Which is clearly nonsense.

 

Terms like “idiopathic” (of unknown origin) or “post” (post-viral, post traumatic) have been coined to describe these symptoms, these patients, mostly because we simply don’t know what to do with them. And by “we” I mean everyone.  Society. The culture at large. (I wrote about our issues around chronic pain in an earlier post.)

 

 

The biomedical model simply cannot explain the complexities of human experience, human disease, illness.

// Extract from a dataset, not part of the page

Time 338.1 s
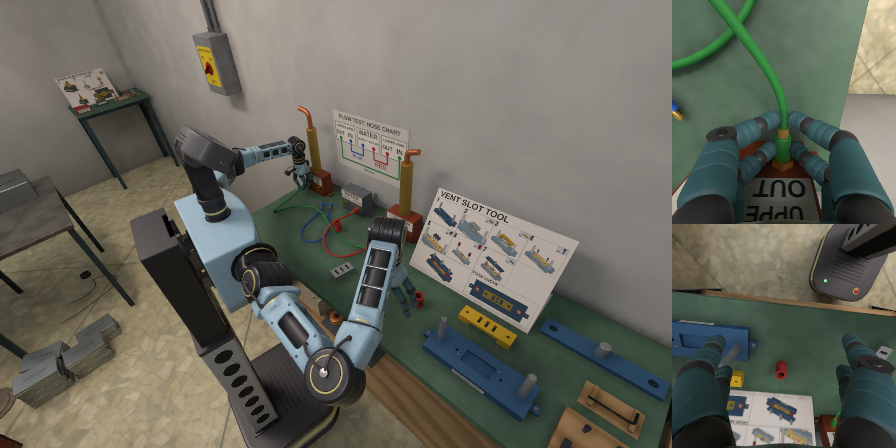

Not only are there vast differences between individuals in their physical and physiological selves, there are social and cultural and dietary and a myriad others. It is simply not feasible to “fix” every underlying “cause” to get rid of a “disease”. Even infectious disease that we know is caused by a virus or bacterium does not affect everyone. Necessary but not sufficient is the phrase. The TB (or any other) bacterium is necessary for TB but not sufficient. Other factors must be present.

 

So why is it so difficult to believe that in some people that tick bite, with or without the bull’s eye rash, might lead to long term problems; problems amplified by the individual who also believes there is a problem that needs fixing and whose stress levels rise as a result. After all, if they feel so lousy it must be something terrible – cancer, maybe.

 

We believe in the magic of medicine so when it fails us we are hurt, angry, disappointed. This explains why Lyme (or chronic fatigue etc.) activists so often sound like such loony tunes. Even as they decry the evils of the medical establishment they search for legitimacy from it, absolution, that what they are feeling is “real”. (Which will also translate into other institutions recognizing said condition which then has other consequences like disability.)  True, there is the odd hypochondriac, Munchhausen’s, factitious patient. But there are also people who suffer from pains and disabilities that medicine cannot explain – and abandons, using the term “psychosomatic” like a cudgel. So what if it’s psychosomatic? All psychosomatic means is that the illness or symptoms originate from the mind, not the body (at least insofar as we can tell – our imaging and tests and so on not being exactly infallible). Who cares where the problem originates when people need help?  Isn’t medicine about exactly that, doing no harm, helping people feel better, function better? It seems logical that some people have the type of immune system that reacts, over time, to some kind of toxic insult, tick related or otherwise. These are the folks who develop rheumatic and other symptoms over time, the ones that medicine refuses to countenance.

 

What I do not understand is why.  Why does not having a diagnosis, a label, mean you have to deny people even have a problem?  (Some Hon. Members: Shame, Shame.)